Patient-centered diagnosis, prognosis, and cure assessment all rely on a methodology that generates individually tailored probabilistic predictions of a specified medical outcome that a particular patient may experience. Predictions are based on observable diagnostic and prognostic factors. They are both particular-outcome-specific and individual-patient-specific. Hence, achieving predictive accuracy poses a formidable challenge. Nevertheless, PCM appears to produce more accurate individually tailored patient predictions than those typically achieved under current medical practice.

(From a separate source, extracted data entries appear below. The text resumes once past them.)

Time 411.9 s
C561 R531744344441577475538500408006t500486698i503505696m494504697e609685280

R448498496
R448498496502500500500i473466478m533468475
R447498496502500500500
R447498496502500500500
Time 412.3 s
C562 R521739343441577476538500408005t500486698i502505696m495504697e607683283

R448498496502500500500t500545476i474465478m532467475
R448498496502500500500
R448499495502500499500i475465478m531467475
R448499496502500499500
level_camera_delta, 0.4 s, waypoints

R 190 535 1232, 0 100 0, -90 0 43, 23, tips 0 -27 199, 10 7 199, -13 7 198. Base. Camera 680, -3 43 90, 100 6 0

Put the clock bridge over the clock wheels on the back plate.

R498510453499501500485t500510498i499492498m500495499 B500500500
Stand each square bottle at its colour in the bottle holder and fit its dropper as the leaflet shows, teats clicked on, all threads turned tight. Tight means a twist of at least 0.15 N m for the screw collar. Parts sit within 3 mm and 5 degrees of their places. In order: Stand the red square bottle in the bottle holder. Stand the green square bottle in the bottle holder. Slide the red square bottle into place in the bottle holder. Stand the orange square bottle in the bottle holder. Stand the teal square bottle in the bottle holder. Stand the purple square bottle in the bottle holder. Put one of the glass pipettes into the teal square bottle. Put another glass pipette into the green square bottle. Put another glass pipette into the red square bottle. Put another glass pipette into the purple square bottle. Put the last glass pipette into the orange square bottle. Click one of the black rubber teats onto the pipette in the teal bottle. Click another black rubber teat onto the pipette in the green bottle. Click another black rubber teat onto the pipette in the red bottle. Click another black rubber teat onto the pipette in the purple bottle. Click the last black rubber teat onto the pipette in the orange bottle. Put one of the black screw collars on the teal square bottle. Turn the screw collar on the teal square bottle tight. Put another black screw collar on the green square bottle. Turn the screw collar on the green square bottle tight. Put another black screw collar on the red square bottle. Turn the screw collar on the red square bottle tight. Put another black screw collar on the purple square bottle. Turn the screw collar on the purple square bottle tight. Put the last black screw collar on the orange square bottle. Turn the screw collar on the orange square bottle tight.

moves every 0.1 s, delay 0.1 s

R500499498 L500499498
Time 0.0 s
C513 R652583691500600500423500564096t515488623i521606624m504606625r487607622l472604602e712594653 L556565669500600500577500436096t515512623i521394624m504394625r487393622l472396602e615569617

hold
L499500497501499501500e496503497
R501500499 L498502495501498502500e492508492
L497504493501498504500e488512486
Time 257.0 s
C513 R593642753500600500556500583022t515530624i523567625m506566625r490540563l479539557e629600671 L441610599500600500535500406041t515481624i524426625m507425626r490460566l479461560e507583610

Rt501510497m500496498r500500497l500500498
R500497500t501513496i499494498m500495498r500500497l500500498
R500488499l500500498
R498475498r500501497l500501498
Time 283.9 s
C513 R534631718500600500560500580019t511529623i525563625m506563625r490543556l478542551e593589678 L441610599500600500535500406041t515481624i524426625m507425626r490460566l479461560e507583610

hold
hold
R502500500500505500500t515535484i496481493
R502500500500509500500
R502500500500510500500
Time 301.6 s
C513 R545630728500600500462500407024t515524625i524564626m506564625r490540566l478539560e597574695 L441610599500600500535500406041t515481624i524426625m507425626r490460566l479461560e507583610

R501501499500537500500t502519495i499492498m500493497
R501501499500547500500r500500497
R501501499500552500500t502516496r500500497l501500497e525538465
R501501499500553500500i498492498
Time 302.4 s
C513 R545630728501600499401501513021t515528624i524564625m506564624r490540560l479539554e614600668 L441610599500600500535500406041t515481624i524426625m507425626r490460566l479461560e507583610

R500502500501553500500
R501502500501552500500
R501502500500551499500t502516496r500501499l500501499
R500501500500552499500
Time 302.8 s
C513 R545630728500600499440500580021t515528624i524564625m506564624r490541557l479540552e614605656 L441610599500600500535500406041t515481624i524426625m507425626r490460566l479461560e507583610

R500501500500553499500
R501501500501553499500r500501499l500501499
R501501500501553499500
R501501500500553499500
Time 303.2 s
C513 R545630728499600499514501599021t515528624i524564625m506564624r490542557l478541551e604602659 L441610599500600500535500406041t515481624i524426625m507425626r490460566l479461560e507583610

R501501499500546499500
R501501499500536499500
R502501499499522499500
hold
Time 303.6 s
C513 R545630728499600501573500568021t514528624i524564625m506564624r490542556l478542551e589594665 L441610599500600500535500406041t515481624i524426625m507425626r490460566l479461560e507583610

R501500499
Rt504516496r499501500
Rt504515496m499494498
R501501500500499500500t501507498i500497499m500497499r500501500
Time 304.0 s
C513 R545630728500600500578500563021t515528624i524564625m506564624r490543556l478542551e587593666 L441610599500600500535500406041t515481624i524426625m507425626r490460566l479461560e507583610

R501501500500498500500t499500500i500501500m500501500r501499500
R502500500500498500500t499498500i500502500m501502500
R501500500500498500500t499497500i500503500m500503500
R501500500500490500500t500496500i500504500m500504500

From a physician’s perspective greater accuracy can facilitate better treatment selection choices and other improvements in patient management. From a patient’s perspective greater accuracy can facilitate more appropriate future planning and lifestyle choices.


About the Author

James R. Miller III, Ph.D., was a professor at the Stanford Graduate School of Business for more than thirty years. He has been doing full-time cancer research since his retirement in 1997 as Walter and Elise Haas Professor of Business Administration. He has previously published three books and more than fifty monographs and articles in professional journals.

Mohammed Kashani-Sabet, M.D., is medical director of cancer programs at the California Pacific Medical Center. He also serves as director of the Center for Melanoma Research and Treatment and senior scientist at the CPMC Research Institute.

Richard W. Sagebiel, M.D., joined the clinical faculty of the University of California at San Francisco in 1970, working with others to form a clinical cooperative melanoma group. The venture stimulated the creation of similar melanoma groups throughout the country. From 1988 to 1998, he was director of the UCSF Melanoma Clinic. He retired and became a consultant.